WOR: 90 years old, but the "I-BUZ" (as one poster calls it) makes them sound over 100! :D
 
This morning John Gambling quoted something Steve Adubato said on "On The Line" on WOR last night. Is Adubato the new host from 8 to 10 pm? Or is "On The Line" some kind of feature? WOR's website shows nothing at 8 pm, followed by Joy Brown from 9-12.

I've tried listening to Adubato's various fill-ins on WABC and WOR over the years and always found myself drifting away after a few minutes. Yeah, he's knowledgeable, yeah he's opinionated, yeah he's a competent radio host, but there's something missing. He's not very personable and doesn't bring anything unique to the table.

WOR seems to be reverting to the kind of bland, third-rate radio it was before rehiring Gambling and adopting the "news/talk" positioning statement.
 
Is Adubato the new host from 8 to 10 pm? Or is "On The Line" some kind of feature?

On Thursday night WOR joined a PBS simulcast of "On The Line With Governor Chris Christie" hosted by Steve Adubato.

The program was done live from the NJTV studios at Montclair State University, and is done periodically and carried on WNET, and the NJTV public TV stations. Sometimes Newark-based Jazz radio pubcaster WBGO joins in too.

WOR is a prominent member of the NJ Broadcasters Association, and has a lot of listeners and advertising clients in New Jersey. It can't make any money on "On The Line" since there are no breaks for spots, so it was probably carried as a PR thing. It certainly brought more people into the total audience.

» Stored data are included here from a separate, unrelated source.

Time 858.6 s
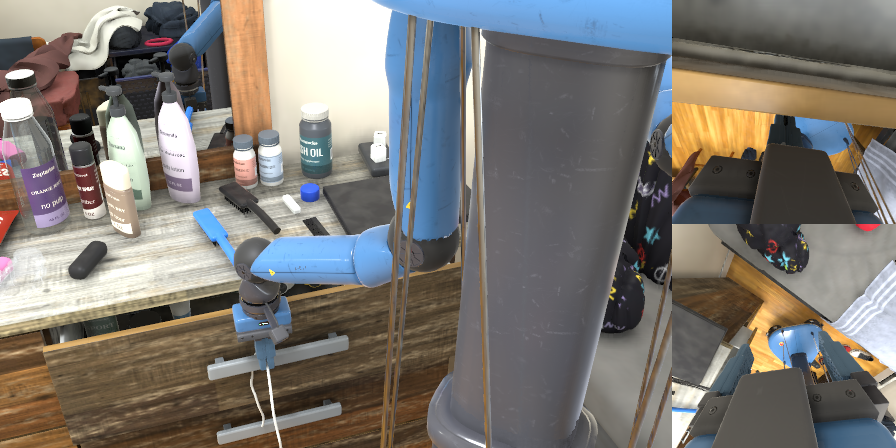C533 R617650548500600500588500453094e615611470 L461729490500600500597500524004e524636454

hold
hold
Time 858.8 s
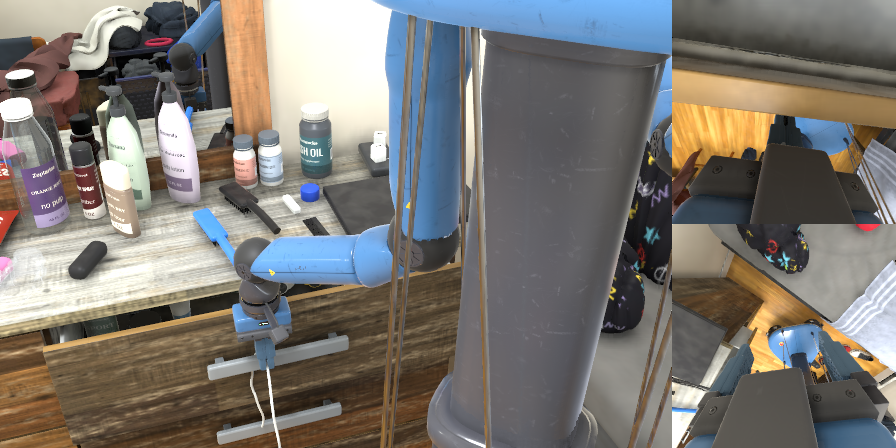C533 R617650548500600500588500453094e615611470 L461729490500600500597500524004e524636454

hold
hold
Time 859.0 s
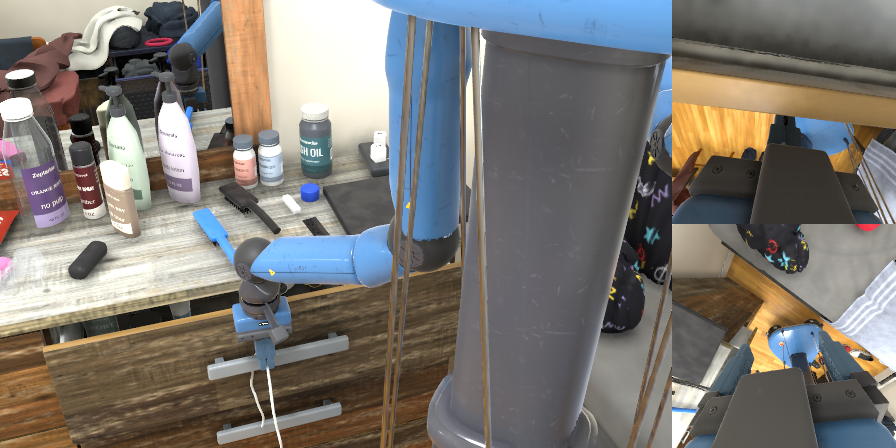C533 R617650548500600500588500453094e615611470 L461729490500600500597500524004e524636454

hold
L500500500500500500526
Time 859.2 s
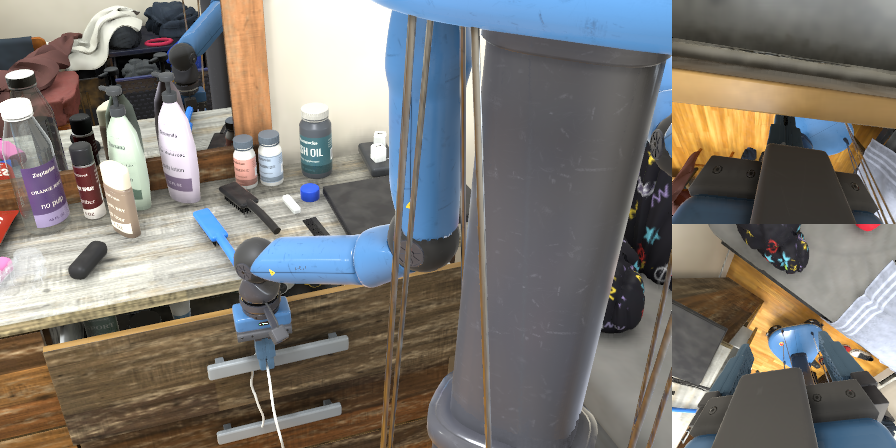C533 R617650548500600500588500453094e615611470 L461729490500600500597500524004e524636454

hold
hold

Steve Adubato has managed to carve out a pretty big niche for himself on public TV. His business model is forming non-profits to produce public affairs talk shows, and then soliciting grants and donations from big money organizations to fund his productions, and he gets a respectable salary out of the pot. The shows are then offered to the non-profit TV and radio stations and in the New York area they are seen on all three with WNET and NJTV carrying them daily, and WLIW carrying them weekly.